Stan zdrowia Grzegorza Markowskiego się pogorszył
Grzegorz Markowski, za pośrednictwem facebookowego profilu swojej córki, opublikował oświadczenie, w którym przekazał, że ostatnio stan jego zdrowia się pogorszył. Nie pozostaje to bez wpływu na działalność zespołu Perfect. Wokalista kultowej grupy zwrócił się do swoich fanów i poruszył temat planowanej pożegnalnej trasy koncertowej.
Wiem, że bez was nic by nie było. To jest coś, w co bardzo głęboko wierzę. Dlatego nigdy nie szedłem na kompromisy. I jestem już zbyt stary, by to zmienić. Gdy z chłopakami żegnaliśmy się z wami – obiecaliśmy zagrać serię koncertów kończących nasze wspólne perfectowe granie. I to był super plan. Perspektywa, że robi się coś ostatni raz, jest bardzo kusząca – pisze Markowski.

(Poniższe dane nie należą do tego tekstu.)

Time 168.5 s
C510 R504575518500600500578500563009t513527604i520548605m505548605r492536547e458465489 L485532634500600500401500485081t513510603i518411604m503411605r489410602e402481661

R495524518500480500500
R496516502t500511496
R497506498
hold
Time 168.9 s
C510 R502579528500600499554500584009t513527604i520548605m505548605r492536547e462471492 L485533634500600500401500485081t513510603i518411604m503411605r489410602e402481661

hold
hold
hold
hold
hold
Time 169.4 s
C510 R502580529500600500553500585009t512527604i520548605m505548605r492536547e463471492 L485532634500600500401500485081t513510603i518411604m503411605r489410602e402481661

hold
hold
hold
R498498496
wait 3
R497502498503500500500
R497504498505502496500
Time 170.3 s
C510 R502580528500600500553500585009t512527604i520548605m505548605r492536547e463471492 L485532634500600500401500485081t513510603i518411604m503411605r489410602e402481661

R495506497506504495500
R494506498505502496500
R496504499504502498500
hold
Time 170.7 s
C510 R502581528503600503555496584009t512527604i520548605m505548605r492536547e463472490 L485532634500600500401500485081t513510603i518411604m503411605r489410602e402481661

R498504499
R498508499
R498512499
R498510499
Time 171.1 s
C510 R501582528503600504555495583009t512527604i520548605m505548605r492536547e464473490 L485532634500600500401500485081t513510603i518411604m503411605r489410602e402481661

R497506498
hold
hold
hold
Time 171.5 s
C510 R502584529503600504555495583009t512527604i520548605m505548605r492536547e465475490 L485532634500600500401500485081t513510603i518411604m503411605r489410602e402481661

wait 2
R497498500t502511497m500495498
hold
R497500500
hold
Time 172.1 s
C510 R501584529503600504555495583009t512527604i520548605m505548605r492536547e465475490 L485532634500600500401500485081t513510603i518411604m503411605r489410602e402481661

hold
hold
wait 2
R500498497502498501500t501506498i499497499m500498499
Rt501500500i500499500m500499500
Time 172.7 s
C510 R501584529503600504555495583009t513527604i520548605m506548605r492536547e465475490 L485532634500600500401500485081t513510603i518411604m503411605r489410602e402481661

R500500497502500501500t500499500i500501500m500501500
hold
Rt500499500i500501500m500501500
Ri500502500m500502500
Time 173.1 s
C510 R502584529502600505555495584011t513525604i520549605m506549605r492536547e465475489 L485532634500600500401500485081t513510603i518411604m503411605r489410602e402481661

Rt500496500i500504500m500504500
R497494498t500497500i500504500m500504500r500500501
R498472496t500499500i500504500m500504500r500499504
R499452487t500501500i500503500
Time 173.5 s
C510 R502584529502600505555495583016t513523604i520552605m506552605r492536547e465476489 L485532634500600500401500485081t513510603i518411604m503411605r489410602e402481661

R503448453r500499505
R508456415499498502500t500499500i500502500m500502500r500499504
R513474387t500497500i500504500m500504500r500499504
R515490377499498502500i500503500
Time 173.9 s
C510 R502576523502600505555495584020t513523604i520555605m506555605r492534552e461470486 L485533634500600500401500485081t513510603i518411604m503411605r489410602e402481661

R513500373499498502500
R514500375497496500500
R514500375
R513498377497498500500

Przypomnijmy, że po raz pierwszy informacja o tym, że Perfect kończy działalność, pojawiła się w październiku 2019 roku. W połowie lutego 2020 roku zespół miał zaś wyruszyć w swoją ostatnią trasę, jednak te plany pokrzyżowała pandemia. W jej czasie sporo się zmieniło, a przez problemy zdrowotne 67-letni lider Perfectu nie jest w stanie przygotowywać się do kolejnych występów na scenie.
To było przed pandemią. Przekładamy zaplanowane ponad rok temu koncerty z miesiąca na miesiąc. Przesuwamy, zmieniamy i jednocześnie, co ważne, nie gramy, nie próbujemy razem. A wierzcie bądź nie – to jest bardzo ważne. Bez tego nie da się wyjść i zaszaleć. A to z uwagi m.in. na mój stan zdrowia, który się ostatnio pogorszył – wyznał wokalista.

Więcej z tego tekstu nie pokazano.